Coroutines implement a single-threaded concurrency model. An event loop schedules multiple coroutines. During I/O wait, the loop switches to another coroutine. It’s ideal for I/O-bound tasks, especially asynchronous network I/O (non-blocking sockets, event notifications, etc.). File I/O, however, might still be blocking on many operating systems, though newer Linux kernels have io_uring
and AIO to support asynchronous file operations.
Note that for CPU-bound tasks, asyncio may not help since it’s still single-threaded.
RAG
For some tree-based structure, you may prefer it over llama-index. For example, HierarchicalNodeParser
splits and returns a list of nodes. Internally, you might need get_deeper_nodes
to retrieve the nodes at a particular level. Under the hood, it’s just iterating the list in a certain order. If you directly want to retrieve nodes from a certain tree level (like sentences), you can do it in if you maintain a dict of nodes by level.

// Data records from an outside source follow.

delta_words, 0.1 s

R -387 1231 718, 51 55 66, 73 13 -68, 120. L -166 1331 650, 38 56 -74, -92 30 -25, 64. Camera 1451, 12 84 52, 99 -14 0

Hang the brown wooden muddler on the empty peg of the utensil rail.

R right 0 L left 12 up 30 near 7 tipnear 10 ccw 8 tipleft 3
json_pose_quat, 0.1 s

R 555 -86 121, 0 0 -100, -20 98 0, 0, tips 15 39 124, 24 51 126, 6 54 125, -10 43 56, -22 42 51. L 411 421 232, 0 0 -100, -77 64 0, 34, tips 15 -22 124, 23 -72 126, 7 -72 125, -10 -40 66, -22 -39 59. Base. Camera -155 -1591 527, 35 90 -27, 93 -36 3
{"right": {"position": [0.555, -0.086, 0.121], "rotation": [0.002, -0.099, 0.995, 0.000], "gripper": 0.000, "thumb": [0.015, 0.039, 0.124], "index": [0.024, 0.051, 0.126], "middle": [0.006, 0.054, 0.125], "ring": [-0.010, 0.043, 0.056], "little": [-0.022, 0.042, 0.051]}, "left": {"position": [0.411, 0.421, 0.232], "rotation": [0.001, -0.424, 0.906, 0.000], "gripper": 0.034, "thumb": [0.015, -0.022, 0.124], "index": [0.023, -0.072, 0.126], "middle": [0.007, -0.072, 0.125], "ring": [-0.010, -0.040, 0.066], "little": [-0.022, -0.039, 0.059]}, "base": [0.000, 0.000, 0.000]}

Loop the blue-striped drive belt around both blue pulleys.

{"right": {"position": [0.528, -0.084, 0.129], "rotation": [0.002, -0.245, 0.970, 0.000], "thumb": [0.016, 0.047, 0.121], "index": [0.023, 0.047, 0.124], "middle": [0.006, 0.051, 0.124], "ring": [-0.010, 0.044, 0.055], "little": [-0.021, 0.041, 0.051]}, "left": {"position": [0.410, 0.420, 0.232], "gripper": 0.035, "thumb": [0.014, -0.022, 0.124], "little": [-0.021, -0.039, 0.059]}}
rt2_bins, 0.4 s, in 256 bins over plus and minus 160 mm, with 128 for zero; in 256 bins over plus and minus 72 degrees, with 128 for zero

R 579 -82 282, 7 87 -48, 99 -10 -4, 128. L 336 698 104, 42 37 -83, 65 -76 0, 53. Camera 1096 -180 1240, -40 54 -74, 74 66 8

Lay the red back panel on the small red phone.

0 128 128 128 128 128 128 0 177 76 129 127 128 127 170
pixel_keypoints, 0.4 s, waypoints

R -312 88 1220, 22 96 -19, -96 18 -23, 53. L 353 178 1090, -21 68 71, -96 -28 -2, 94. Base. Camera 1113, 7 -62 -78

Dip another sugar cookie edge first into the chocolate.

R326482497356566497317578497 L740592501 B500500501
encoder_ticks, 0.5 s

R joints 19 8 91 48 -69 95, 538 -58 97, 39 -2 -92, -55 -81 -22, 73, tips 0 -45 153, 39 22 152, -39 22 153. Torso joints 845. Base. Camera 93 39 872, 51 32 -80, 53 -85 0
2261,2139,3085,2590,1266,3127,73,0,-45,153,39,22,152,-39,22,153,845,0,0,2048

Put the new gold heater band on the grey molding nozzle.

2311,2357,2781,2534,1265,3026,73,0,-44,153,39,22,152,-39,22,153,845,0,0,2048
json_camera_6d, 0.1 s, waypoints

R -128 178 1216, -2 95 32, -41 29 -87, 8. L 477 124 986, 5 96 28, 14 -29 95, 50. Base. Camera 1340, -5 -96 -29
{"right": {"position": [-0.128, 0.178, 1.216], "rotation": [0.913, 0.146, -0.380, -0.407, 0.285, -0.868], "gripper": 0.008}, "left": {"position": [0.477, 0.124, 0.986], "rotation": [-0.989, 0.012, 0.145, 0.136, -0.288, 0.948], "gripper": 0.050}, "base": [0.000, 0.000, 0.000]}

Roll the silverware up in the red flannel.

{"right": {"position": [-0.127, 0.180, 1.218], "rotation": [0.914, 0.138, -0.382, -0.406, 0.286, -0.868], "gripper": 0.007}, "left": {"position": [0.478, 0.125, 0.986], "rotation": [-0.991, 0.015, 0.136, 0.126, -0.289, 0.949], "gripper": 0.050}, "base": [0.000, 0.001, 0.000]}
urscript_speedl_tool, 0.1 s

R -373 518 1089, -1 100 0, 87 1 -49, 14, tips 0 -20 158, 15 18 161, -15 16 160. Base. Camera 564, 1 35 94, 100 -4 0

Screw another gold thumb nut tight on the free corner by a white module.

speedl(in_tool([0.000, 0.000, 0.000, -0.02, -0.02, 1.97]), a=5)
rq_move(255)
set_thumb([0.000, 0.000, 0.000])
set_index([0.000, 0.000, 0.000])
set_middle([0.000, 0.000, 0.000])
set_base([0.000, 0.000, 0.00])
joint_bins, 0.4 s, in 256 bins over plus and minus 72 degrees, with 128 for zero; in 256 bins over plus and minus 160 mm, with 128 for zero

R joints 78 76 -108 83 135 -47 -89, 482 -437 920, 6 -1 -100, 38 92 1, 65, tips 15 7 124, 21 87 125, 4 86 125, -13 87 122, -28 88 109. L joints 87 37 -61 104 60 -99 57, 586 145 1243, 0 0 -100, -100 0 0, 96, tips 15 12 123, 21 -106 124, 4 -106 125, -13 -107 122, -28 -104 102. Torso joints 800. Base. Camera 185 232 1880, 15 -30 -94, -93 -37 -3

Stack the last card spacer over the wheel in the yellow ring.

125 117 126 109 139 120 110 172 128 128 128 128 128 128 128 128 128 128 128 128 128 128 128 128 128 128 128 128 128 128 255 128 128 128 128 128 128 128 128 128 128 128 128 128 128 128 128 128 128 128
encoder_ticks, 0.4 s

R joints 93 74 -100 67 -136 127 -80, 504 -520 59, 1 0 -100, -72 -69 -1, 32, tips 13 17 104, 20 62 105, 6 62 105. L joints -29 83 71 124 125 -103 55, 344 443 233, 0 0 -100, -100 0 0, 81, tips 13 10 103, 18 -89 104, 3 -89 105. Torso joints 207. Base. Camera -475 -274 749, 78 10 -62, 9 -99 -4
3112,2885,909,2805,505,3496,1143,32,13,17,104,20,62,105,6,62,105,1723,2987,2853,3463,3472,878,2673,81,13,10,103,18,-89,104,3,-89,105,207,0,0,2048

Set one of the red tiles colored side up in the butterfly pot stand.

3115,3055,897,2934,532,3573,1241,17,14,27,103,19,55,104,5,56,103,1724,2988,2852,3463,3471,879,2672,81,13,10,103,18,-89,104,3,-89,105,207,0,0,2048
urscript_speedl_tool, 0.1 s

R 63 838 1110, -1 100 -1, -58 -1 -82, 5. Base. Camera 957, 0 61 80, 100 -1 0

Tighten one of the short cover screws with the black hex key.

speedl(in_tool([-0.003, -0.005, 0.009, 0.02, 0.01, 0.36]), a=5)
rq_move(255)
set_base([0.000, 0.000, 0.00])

Common evaluation metrics for RAG:
- Accuracy, Precision, Recall, F1
- Mean Reciprocal Rank (MRR): focuses on the position of the first relevant result; closer to 1 is better.
- Normalized Discounted Cumulative Gain (nDCG): considers ranked lists and relevance scores. Values closer to 1 are better.
CUDA
Shared memory does not overflow silently; an overflow will raise errors.
Modern hardware usually links memory usage to speed. Saving memory often saves time.
In CUDA, the typical model is one thread handles a single computation. Many blocks are scheduled by the hardware. Instead of a for
loop in one thread, you have thousands of threads, each doing a small piece of work.
Machine Learning Basics
Linear Regression: fit a line/plane for input-output relationships.
Logistic Regression: pass a linear model through a logistic (sigmoid) function for binary classification.
Support Vector Machine (SVM): use different kernels (linear, polynomial, Gaussian) to map data into a high-dimensional space, then find a linear separating hyperplane.
K-Nearest Neighbors (KNN): find the nearest points, use majority vote or average to predict.
Decision Tree: iteratively split on feature conditions.
Random Forest: an ensemble of decision trees.
Naive Bayes: assumes independence among features (not always realistic).
K-Means Clustering: an unsupervised method that groups data into clusters by minimizing within-cluster variance.
Gradient Boosted Decision Trees (GBDT): builds decision trees in sequence, each new tree fitting the residual (negative gradient) from the previous model.
- XGBoost is a common implementation.
- LightGBM uses histogram-based algorithms, leaf-wise growth, plus GOSS (focuses on large gradients) for efficiency.
- CatBoost has built-in support for categorical features.